Time Limit: 1000MS		Memory Limit: 10000K
Total Submissions: 32838		Accepted: 17175

Description

Given a two-dimensional array of positive and negative integers, a sub-rectangle is any contiguous sub-array of size 1*1 or greater located within the whole array. The sum of a rectangle is the sum of all the elements in that rectangle. In this problem the sub-rectangle with the largest sum is referred to as the maximal sub-rectangle. 
As an example, the maximal sub-rectangle of the array: 

0 -2 -7 0 
9 2 -6 2 
-4 1 -4 1 
-1 8 0 -2 
is in the lower left corner: 

9 2 
-4 1 
-1 8 
and has a sum of 15. 

Input

The input consists of an N * N array of integers. The input begins with a single positive integer N on a line by itself, indicating the size of the square two-dimensional array. This is followed by N^2 integers separated by whitespace (spaces and newlines). These are the N^2 integers of the array, presented in row-major order. That is, all numbers in the first row, left to right, then all numbers in the second row, left to right, etc.
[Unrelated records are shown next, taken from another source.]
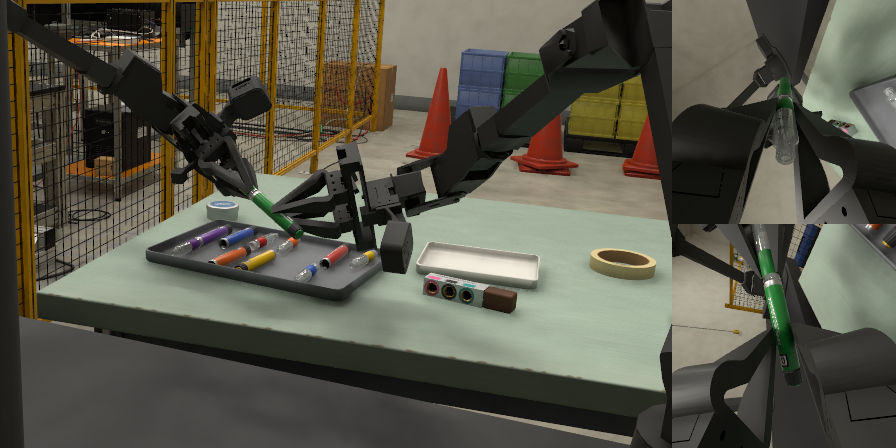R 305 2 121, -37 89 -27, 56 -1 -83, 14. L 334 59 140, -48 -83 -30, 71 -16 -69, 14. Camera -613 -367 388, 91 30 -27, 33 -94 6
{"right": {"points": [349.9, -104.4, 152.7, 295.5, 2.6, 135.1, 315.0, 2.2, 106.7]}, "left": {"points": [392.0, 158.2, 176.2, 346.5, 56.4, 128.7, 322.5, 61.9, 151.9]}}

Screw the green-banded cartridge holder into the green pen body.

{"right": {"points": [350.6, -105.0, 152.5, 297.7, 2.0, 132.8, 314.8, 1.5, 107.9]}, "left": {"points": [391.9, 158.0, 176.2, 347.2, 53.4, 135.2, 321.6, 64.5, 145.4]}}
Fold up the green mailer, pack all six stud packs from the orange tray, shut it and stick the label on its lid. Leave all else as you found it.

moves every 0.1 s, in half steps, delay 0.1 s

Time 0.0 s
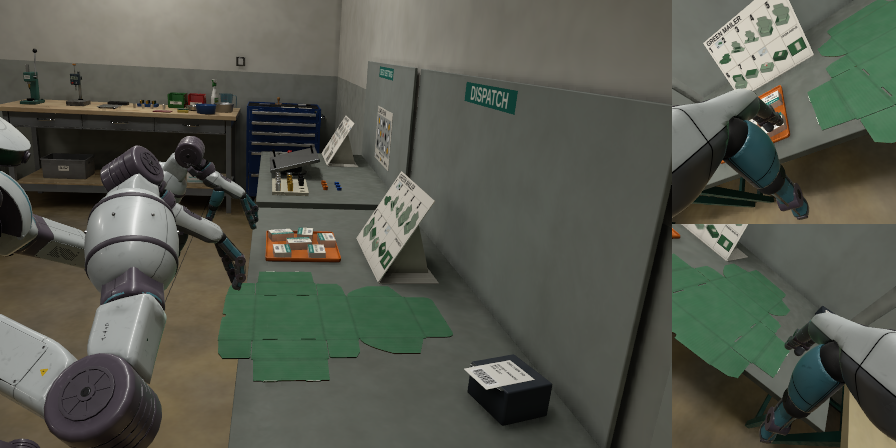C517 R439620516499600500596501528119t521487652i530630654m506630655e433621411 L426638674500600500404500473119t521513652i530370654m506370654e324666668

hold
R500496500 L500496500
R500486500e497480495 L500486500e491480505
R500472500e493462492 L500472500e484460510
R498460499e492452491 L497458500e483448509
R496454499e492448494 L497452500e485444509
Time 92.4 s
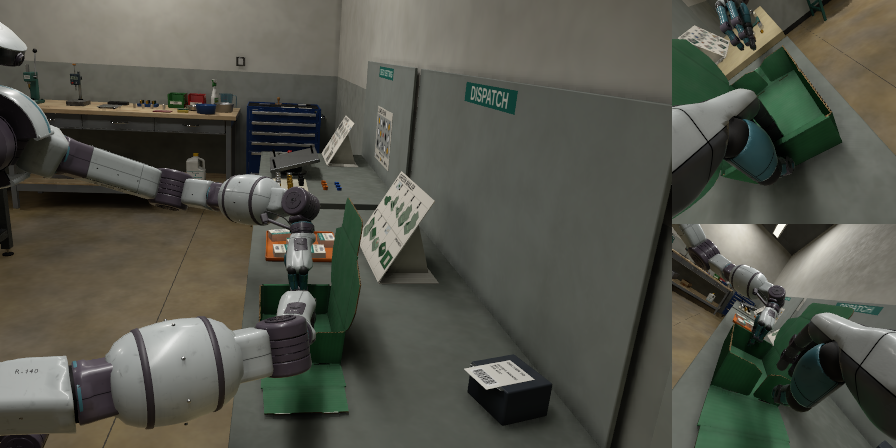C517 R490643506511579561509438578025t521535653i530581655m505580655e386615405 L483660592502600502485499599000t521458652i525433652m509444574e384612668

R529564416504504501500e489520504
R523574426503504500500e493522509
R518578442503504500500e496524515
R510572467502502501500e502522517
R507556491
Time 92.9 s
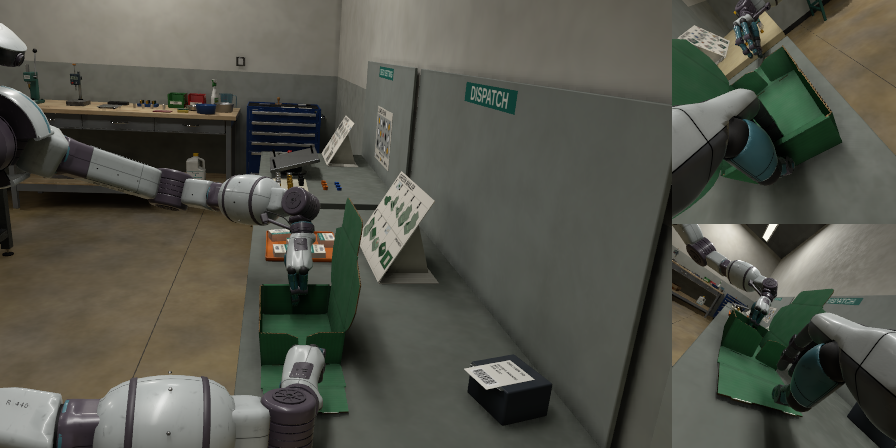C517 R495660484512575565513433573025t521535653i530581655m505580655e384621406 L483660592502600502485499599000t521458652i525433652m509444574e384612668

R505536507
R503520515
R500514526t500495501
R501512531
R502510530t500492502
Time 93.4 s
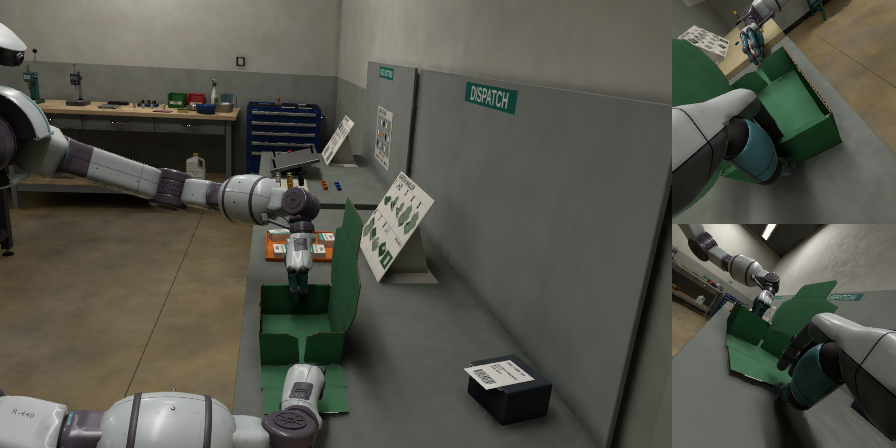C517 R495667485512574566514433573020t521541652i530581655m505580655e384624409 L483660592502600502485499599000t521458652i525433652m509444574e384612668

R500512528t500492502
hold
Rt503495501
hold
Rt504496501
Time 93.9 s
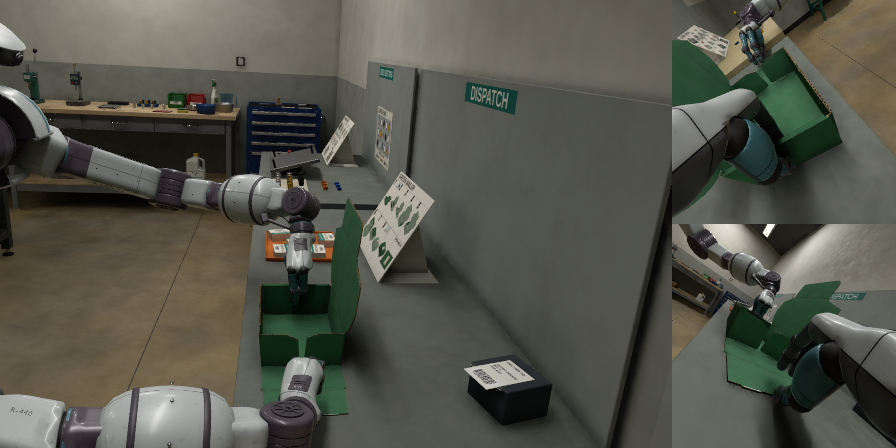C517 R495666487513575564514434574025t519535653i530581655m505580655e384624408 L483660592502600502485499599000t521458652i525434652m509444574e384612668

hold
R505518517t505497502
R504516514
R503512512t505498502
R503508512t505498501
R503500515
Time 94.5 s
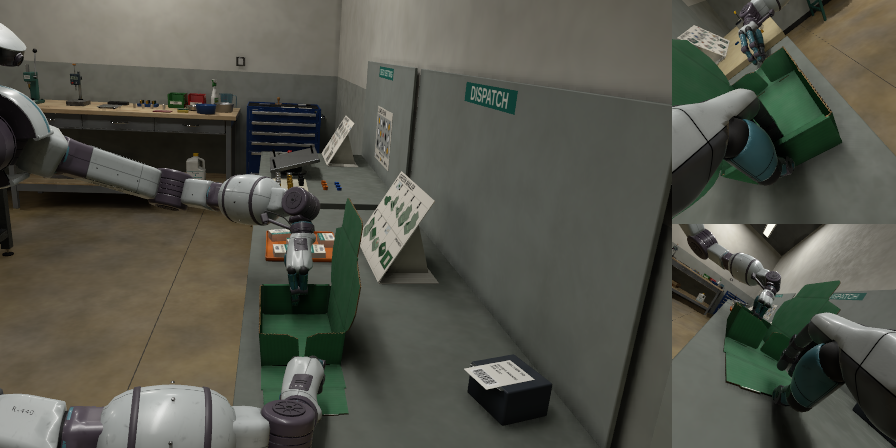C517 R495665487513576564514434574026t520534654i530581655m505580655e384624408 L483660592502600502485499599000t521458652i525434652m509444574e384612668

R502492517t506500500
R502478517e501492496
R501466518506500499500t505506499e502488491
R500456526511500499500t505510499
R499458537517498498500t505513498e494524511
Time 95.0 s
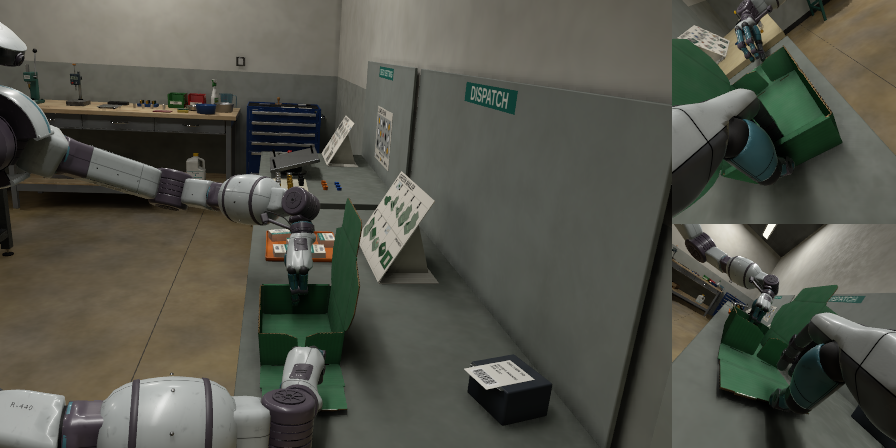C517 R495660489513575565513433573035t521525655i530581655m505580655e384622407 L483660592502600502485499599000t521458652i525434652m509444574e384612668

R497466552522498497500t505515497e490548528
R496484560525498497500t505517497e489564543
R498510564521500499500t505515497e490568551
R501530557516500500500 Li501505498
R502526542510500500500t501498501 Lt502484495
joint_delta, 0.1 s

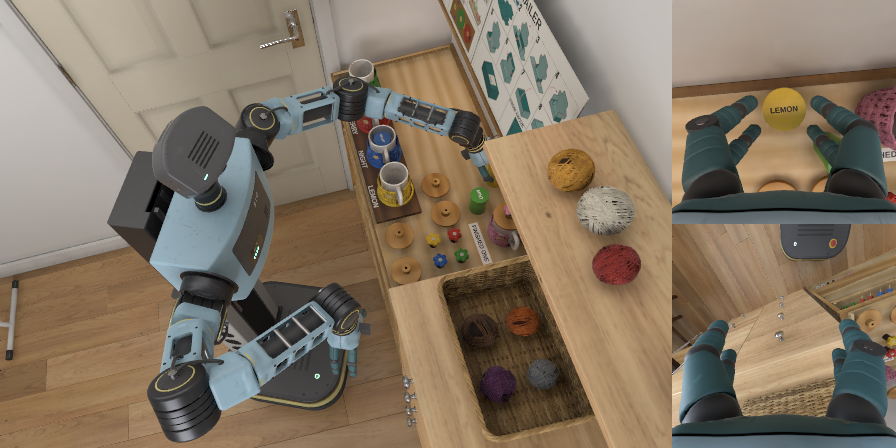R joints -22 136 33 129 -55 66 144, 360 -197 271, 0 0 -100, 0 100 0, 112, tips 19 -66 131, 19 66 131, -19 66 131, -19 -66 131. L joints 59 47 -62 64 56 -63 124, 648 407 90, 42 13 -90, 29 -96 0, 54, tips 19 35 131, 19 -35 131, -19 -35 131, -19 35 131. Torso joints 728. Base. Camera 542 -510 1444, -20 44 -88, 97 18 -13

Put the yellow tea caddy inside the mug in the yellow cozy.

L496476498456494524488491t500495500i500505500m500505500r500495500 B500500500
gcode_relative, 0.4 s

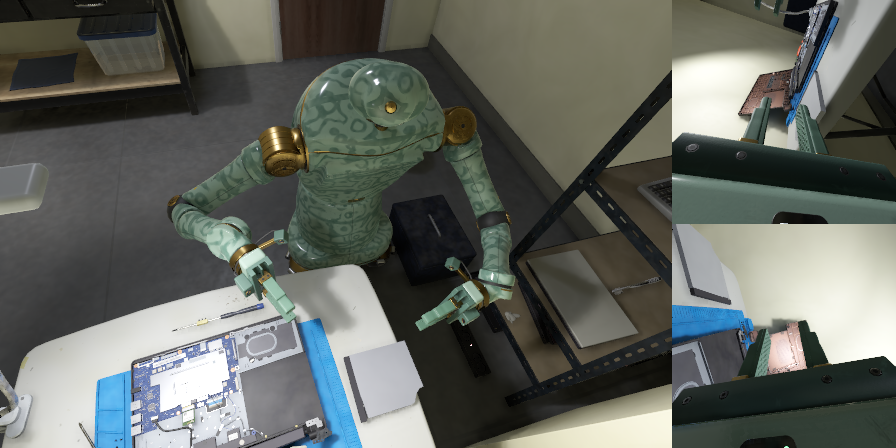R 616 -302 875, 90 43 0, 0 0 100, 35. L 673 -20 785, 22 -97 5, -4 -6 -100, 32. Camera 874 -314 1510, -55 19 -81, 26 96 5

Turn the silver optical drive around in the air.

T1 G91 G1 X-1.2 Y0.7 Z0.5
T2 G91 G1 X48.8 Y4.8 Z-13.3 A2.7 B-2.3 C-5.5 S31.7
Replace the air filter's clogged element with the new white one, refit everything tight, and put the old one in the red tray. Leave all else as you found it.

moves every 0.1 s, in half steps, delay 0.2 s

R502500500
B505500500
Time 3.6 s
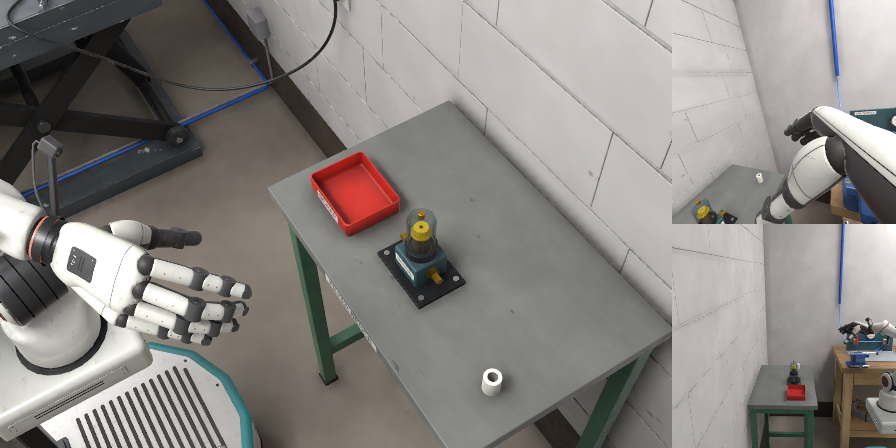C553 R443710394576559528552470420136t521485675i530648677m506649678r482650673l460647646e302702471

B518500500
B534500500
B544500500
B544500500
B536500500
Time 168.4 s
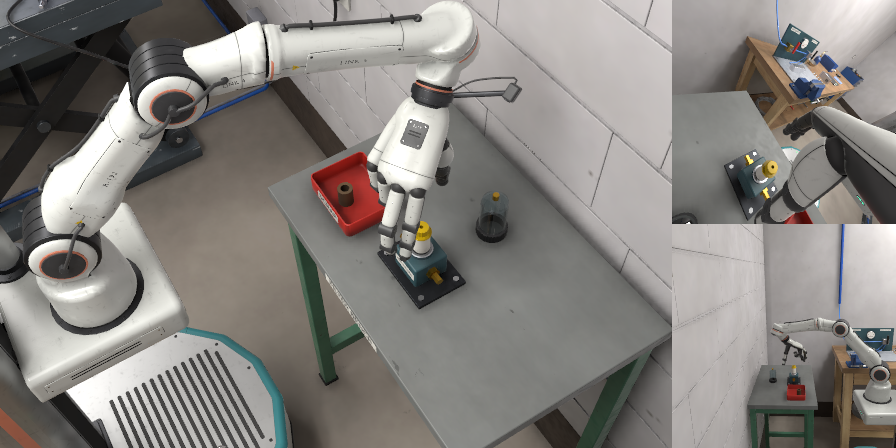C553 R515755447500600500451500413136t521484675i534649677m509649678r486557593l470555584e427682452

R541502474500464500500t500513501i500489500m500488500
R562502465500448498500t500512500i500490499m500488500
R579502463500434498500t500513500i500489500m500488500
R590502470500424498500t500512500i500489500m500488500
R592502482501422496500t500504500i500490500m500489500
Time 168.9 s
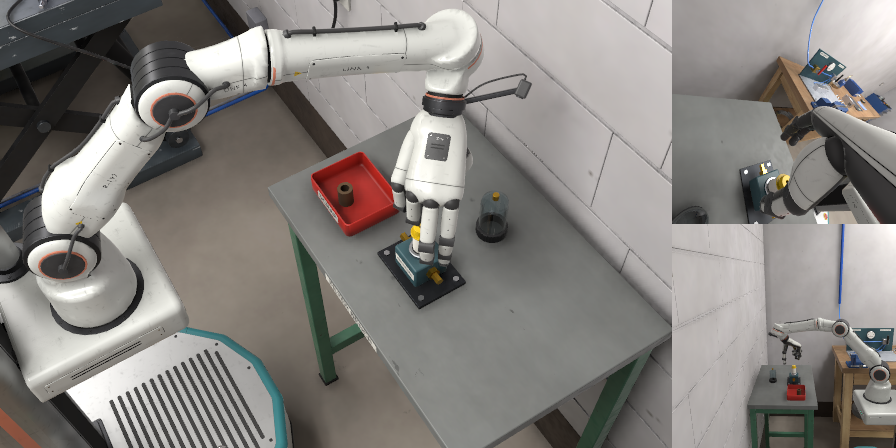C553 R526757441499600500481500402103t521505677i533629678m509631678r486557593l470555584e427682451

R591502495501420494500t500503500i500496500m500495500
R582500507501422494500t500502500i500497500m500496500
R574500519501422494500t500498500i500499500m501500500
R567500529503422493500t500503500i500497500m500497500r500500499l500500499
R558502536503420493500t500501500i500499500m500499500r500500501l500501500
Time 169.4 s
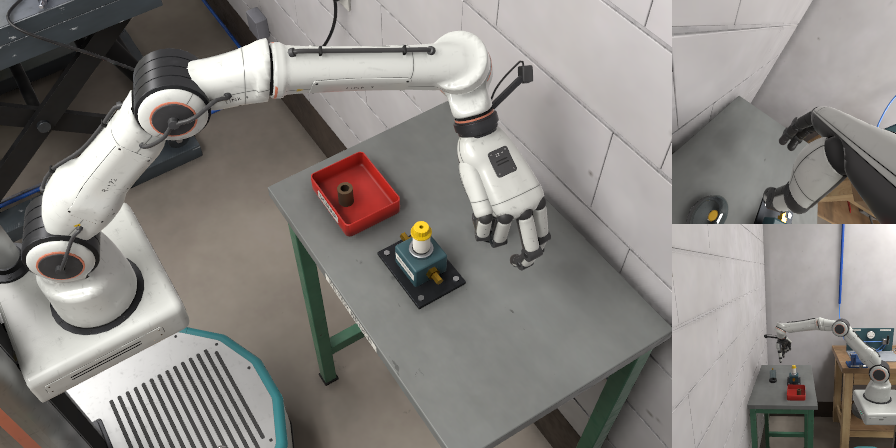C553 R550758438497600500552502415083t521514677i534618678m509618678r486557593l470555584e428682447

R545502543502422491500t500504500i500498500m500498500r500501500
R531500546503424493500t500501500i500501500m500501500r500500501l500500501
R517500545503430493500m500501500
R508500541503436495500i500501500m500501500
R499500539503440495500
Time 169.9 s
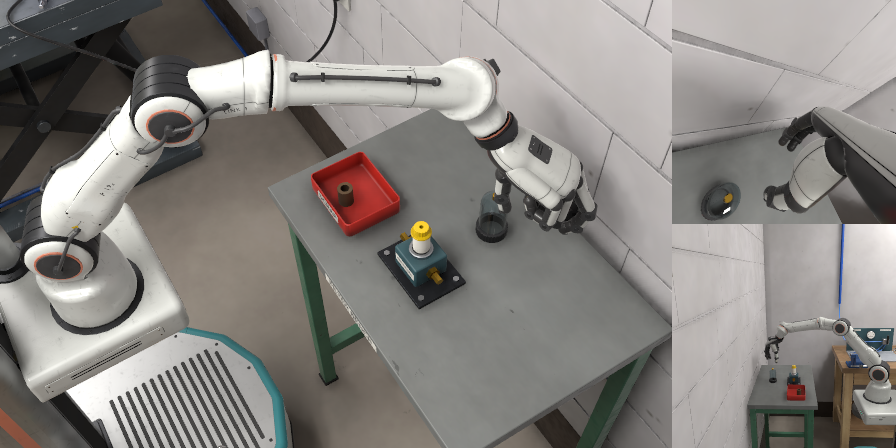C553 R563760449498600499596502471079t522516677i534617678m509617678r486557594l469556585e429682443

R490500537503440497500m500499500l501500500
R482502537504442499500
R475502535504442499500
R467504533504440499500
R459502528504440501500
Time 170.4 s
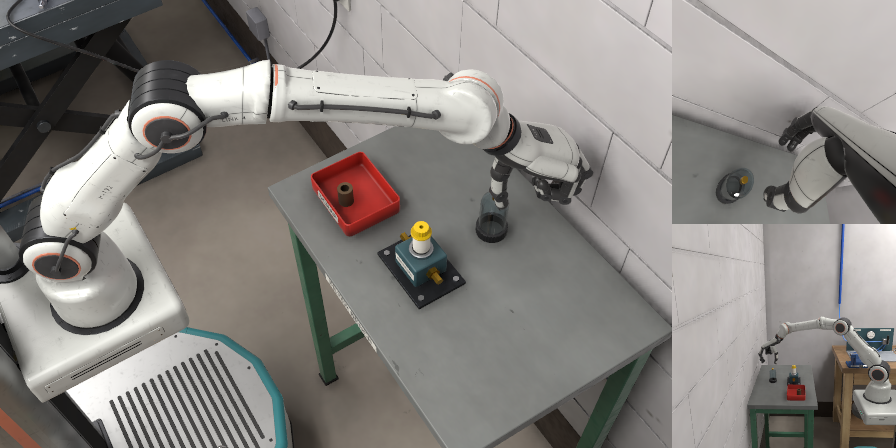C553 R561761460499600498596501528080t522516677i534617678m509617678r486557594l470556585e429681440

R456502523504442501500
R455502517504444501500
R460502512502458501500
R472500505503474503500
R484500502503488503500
N may be as large as 100. The numbers in the array will be in the range [-127,127].

Output

Output the sum of the maximal sub-rectangle.

Sample Input

4
0 -2 -7 0 9 2 -6 2
-4 1 -4  1 -1

8  0 -2

Sample Output

15

Source

Greater New York 2001

 

 

#include <iostream>
#include <cstdio>
#include <cstring>

using namespace std;

int main()
{
    int n;
    int array[110][110];
    int dp[110][110];
    int sum, term, maxSum;

    while(scanf("%d",&n)!=EOF)
    {
        for(int i=1;i<=n;i++)
        {
            for(int j=1;j<=n;j++)
            {
                scanf("%d",&array[i][j]);
            }
        }
        //dp
        memset(dp,0,sizeof(dp));
        for(int i=1;i<=n;i++)
        {
            for(int j=1;j<=n;j++)
            {
                dp[i][j]=dp[i][j-1]+array[i][j];
            }
        }
        maxSum=-65535;
        for(int i=1;i<=n;i++)
        {
            for(int j=i; j<=n;j++)
            {
                sum=-1;
                for(int k=1;k<=n;k++)
                {
                    term=dp[k][j]-dp[k][i-1];
                    if(sum<0)  //sum[i]=max{sum[i-1]+a[i],a[i]}
                    {
                        sum=term;
                    }
                    else
                    {
                        sum+=term;
                    }
                    if(sum>maxSum)
                    {
                        maxSum=sum;
                    }
                }
            }
        }
        printf("%d\n",maxSum);
    }

    return 0;
}